Vou até a cozinha buscar mais cervejas. Regina vai comigo. Estou realmente feliz de poder curtir esta noite e dou uma bela gargalhada. Quando faço isso, sei que a vida vale a pena. Chego a me envergonhar um pouco dessa demonstração dionisíaca, mas Regina me olha com um sorriso de satisfação como se tivesse entendido o que se passa comigo neste instante... Ou vai ver que era apenas o meu interesse pelos seus pensamentos surgindo lentamente...

Levamos as latas até nossos amigos e sinto que seus olhos me perseguem. O álcool deixa a gente sensível e sem vergonha em proporções estranhas. Sua outra amiga, Cláudia, nem me deu bola. Tony e Marcus cercaram a musa de ébano sem deixar espaço e confesso que isto me deixou um tanto apreensivo. Mas Regina encosta-se em mim e pede para que dancemos. Deixo o coração fazer cento e oitenta graus. Resolvo então mostrar meus dotes de baile.

Johnny Boy já se atracara loucamente na frente do palco com duas das garotas que estavam conosco e Regina se empolgara com a idéia. Quando me dei conta estávamos dançando e nos beijando ao mesmo tempo ao som do The Who. Pareceu mágico. Fomos à sacada para nos curtirmos e ainda observar a festa.

French e Tony dançavam freneticamente com Cláudia e Marcus. Carlos tem um jeitão de dançar muito divertido e mexia a pélvis num rebolado gaulês-no-liquidificador hilário. Tony contentava-se em marcar a batida da bateria com o quicar de seu corpo, não menos desengonçado que o irmão. Observo-os sentado no parapeito abraçado à Regina. Eis que Julien aparece do nada entre eles, cochicha com Johnny e as meninas e depois com Marcus. De repente, somem por quinze minutos... e voltam possuídos pela caspa do diabo.

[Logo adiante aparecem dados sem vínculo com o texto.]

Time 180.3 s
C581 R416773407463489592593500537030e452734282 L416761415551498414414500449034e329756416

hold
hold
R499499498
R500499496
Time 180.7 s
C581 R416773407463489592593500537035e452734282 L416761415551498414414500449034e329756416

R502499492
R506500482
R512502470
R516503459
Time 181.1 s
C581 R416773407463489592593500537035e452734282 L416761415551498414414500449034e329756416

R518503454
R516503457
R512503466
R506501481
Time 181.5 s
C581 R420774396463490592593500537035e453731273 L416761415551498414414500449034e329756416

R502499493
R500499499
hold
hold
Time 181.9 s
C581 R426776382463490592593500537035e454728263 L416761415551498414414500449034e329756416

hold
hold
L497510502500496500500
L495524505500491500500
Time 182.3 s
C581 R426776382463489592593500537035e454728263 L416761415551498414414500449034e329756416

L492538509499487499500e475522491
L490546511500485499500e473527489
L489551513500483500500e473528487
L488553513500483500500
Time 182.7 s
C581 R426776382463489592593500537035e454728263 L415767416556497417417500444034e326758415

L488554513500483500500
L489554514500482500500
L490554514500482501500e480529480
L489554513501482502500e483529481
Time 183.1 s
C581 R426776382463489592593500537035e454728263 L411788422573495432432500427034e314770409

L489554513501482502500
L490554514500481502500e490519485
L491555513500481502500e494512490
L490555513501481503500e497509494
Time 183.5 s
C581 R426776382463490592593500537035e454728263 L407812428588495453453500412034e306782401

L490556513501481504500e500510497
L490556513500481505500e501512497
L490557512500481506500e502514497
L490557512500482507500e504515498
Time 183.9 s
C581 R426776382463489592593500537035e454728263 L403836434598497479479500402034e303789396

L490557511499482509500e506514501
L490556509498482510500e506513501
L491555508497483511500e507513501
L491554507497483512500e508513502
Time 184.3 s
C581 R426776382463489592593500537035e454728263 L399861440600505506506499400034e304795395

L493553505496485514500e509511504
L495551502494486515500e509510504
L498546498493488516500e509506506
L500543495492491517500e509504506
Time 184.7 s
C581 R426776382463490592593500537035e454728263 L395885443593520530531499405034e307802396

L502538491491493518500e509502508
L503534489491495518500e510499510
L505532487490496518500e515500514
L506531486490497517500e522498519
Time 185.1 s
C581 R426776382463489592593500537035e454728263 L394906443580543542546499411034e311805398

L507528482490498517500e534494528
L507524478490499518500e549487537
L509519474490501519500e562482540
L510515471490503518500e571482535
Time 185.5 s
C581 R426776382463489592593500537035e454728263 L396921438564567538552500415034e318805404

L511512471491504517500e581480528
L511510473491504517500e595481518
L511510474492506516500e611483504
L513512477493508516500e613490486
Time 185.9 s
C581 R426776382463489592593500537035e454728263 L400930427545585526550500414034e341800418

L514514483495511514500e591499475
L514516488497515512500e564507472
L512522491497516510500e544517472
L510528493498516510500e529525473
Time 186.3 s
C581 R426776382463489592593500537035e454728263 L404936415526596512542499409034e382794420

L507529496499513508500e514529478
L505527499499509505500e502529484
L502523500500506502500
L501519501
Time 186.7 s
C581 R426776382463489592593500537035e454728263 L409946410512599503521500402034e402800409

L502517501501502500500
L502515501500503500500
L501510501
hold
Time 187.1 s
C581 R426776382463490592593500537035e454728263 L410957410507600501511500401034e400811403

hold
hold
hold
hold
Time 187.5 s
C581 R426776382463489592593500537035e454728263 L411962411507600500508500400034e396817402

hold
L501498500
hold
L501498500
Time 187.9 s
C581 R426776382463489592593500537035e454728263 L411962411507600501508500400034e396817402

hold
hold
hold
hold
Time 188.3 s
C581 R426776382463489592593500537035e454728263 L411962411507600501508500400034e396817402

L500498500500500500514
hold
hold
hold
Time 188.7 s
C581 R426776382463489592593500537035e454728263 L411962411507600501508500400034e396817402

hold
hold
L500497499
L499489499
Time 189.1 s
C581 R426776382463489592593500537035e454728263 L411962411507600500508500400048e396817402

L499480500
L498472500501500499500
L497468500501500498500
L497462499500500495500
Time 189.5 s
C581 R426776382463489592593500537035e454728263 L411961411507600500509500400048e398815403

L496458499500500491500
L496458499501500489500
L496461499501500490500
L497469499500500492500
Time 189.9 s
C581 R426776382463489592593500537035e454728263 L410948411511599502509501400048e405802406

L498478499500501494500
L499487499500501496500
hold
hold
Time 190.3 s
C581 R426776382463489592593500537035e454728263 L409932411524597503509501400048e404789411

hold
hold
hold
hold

Agora meus amigos estavam mais agitados do que nunca. Olhos vidrados e uma tagarelice que conhecia bem. Essa é a onda do bright, você se sente mais afirmativo, seguro de si e do que pensa, desanda a falar de tudo que se passa na sua mente e curiosamente relaxa enquanto seus músculos brigam para manter seus dentes num sorriso diabólico. A sensação de poder é que ratifica os avisos do perigo quanto ao vício. Preferia decolar numa velocidade mais lenta a um estágio de consciência onde a interação com os meus amigos não passasse pela paranóia, efeito colateral direto desse lançamento a jato do teco ao inconsciente. Era com certeza uma subida maior e mais vertiginosa do que qualquer outra substância, mas sua queda era também a mais rápida. Com certeza, seu uso devia se restringir a algum ritual de concentração e autoconhecimento sério e não ao embalo das nights, que tornava o canudo necessário a cada quinze minutos. Realmente não sentia vontade de participar dessa furada esta noite.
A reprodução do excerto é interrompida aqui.